SECTION 10.3. AMENDMENT.
This Agreement may not be amended except by an instrument in
writing signed by the parties hereto.
SECTION 10.4. WAIVER.
At any time prior to the Effective Time, the parties may (a)
extend the time for the performance of any of the obligations or other acts of
the other party, (b) waive any inaccuracies in the representations and
warranties contained in this Agreement or in any document delivered pursuant to
this Agreement and (c) waive compliance by the other party with any of the
agreements or conditions contained in this Agreement. Any such extension or
waiver shall be valid only if set forth in an instrument in writing signed on
behalf of such party.
ARTICLE XI
SURVIVAL OF REPRESENTATIONS; INDEMNIFICATION; REMEDIES
SECTION 11.1. SURVIVAL OF REPRESENTATIONS.

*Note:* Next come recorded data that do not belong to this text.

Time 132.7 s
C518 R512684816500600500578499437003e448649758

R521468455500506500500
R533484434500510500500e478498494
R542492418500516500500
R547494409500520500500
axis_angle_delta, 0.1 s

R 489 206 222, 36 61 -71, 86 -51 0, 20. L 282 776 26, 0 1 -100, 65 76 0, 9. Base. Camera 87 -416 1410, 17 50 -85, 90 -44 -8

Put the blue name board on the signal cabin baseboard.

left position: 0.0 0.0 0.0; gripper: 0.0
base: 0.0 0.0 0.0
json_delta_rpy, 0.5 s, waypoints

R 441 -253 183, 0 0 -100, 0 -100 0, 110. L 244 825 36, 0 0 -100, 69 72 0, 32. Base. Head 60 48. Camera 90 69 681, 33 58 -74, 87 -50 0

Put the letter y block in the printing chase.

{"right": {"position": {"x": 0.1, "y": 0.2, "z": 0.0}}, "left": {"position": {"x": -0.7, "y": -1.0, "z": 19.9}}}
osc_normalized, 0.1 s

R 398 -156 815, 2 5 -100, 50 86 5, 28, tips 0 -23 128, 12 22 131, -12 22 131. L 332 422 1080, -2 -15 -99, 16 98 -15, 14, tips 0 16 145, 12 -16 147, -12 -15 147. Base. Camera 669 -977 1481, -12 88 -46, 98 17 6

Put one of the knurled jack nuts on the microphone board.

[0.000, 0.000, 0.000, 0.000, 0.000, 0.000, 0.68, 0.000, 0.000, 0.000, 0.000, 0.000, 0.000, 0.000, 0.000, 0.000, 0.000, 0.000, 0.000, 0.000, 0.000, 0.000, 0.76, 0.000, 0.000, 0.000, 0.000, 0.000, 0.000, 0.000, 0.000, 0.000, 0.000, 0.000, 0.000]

All representations, warranties, covenants, indemnities and
other agreements made by any party to this Agreement herein or pursuant hereto,
shall be deemed made on and as of the Effective Time as though such
representations, warranties, covenants, indemnities and other agreements were
made on and as of such date, and all such representations, warranties,
covenants, indemnities and other agreements shall survive the Effective Time and
any investigation, audit or inspection at any time made by or on behalf of any
party hereto, as follows: (a) unless otherwise specified below, representations
and warranties shall survive for a period of eighteen (18) months after the
Effective Time; (b) representations and warranties with respect to Taxes shall
survive until the expiration of the applicable statute of limitations; (c)
representations, warranties and covenants for matters relating to title to the
capital stock of the Company and the Company Assets shall continue in full force
and effect in perpetuity; and (d) the covenants and agreements in this Article
XI and the covenants and agreements which by their terms survive the Effective
Time shall continue in full force and effect until fully discharged.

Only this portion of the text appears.